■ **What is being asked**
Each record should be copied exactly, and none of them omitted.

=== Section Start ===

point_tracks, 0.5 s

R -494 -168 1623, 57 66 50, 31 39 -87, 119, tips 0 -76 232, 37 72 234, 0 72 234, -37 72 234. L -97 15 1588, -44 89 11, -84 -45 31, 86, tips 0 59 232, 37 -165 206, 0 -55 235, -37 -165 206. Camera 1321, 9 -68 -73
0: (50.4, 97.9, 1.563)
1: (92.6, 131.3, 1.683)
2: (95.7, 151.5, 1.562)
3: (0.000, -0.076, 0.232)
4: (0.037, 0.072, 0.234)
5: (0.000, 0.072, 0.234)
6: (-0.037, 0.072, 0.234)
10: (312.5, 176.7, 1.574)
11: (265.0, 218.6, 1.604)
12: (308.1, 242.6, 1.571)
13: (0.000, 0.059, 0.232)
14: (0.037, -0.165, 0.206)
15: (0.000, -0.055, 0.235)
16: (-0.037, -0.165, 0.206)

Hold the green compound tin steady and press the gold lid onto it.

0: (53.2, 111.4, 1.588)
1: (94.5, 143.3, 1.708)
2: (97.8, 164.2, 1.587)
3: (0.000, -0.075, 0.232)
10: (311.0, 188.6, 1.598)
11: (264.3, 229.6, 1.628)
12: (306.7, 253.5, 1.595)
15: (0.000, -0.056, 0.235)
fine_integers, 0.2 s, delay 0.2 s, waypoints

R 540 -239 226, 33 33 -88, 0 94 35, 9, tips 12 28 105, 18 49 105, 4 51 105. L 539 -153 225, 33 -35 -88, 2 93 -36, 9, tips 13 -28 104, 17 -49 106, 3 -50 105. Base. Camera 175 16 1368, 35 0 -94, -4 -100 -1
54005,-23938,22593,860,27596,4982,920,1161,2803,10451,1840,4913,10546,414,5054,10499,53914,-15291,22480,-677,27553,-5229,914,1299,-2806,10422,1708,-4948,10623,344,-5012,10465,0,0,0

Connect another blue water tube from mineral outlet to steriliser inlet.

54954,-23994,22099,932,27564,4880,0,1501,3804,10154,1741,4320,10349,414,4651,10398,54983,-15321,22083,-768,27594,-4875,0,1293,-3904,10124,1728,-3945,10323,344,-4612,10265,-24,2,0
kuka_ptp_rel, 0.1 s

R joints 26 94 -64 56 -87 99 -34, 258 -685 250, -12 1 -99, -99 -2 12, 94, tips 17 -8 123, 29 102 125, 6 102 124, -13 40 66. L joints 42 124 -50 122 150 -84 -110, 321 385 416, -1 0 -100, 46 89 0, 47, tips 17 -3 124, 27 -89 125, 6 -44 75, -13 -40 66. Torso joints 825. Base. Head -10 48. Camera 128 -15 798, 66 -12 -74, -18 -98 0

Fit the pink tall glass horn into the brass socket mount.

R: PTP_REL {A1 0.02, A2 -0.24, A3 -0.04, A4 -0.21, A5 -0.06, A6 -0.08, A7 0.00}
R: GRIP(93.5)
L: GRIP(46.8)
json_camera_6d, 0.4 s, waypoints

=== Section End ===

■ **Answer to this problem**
point_tracks, 0.5 s

R -494 -168 1623, 57 66 50, 31 39 -87, 119, tips 0 -76 232, 37 72 234, 0 72 234, -37 72 234. L -97 15 1588, -44 89 11, -84 -45 31, 86, tips 0 59 232, 37 -165 206, 0 -55 235, -37 -165 206. Camera 1321, 9 -68 -73
0: (50.4, 97.9, 1.563)
1: (92.6, 131.3, 1.683)
2: (95.7, 151.5, 1.562)
3: (0.000, -0.076, 0.232)
4: (0.037, 0.072, 0.234)
5: (0.000, 0.072, 0.234)
6: (-0.037, 0.072, 0.234)
10: (312.5, 176.7, 1.574)
11: (265.0, 218.6, 1.604)
12: (308.1, 242.6, 1.571)
13: (0.000, 0.059, 0.232)
14: (0.037, -0.165, 0.206)
15: (0.000, -0.055, 0.235)
16: (-0.037, -0.165, 0.206)

Hold the green compound tin steady and press the gold lid onto it.

0: (53.2, 111.4, 1.588)
1: (94.5, 143.3, 1.708)
2: (97.8, 164.2, 1.587)
3: (0.000, -0.075, 0.232)
10: (311.0, 188.6, 1.598)
11: (264.3, 229.6, 1.628)
12: (306.7, 253.5, 1.595)
15: (0.000, -0.056, 0.235)
fine_integers, 0.2 s, delay 0.2 s, waypoints

R 540 -239 226, 33 33 -88, 0 94 35, 9, tips 12 28 105, 18 49 105, 4 51 105. L 539 -153 225, 33 -35 -88, 2 93 -36, 9, tips 13 -28 104, 17 -49 106, 3 -50 105. Base. Camera 175 16 1368, 35 0 -94, -4 -100 -1
54005,-23938,22593,860,27596,4982,920,1161,2803,10451,1840,4913,10546,414,5054,10499,53914,-15291,22480,-677,27553,-5229,914,1299,-2806,10422,1708,-4948,10623,344,-5012,10465,0,0,0

Connect another blue water tube from mineral outlet to steriliser inlet.

54954,-23994,22099,932,27564,4880,0,1501,3804,10154,1741,4320,10349,414,4651,10398,54983,-15321,22083,-768,27594,-4875,0,1293,-3904,10124,1728,-3945,10323,344,-4612,10265,-24,2,0
kuka_ptp_rel, 0.1 s

R joints 26 94 -64 56 -87 99 -34, 258 -685 250, -12 1 -99, -99 -2 12, 94, tips 17 -8 123, 29 102 125, 6 102 124, -13 40 66. L joints 42 124 -50 122 150 -84 -110, 321 385 416, -1 0 -100, 46 89 0, 47, tips 17 -3 124, 27 -89 125, 6 -44 75, -13 -40 66. Torso joints 825. Base. Head -10 48. Camera 128 -15 798, 66 -12 -74, -18 -98 0

Fit the pink tall glass horn into the brass socket mount.

R: PTP_REL {A1 0.02, A2 -0.24, A3 -0.04, A4 -0.21, A5 -0.06, A6 -0.08, A7 0.00}
R: GRIP(93.5)
L: GRIP(46.8)
json_camera_6d, 0.4 s, waypoints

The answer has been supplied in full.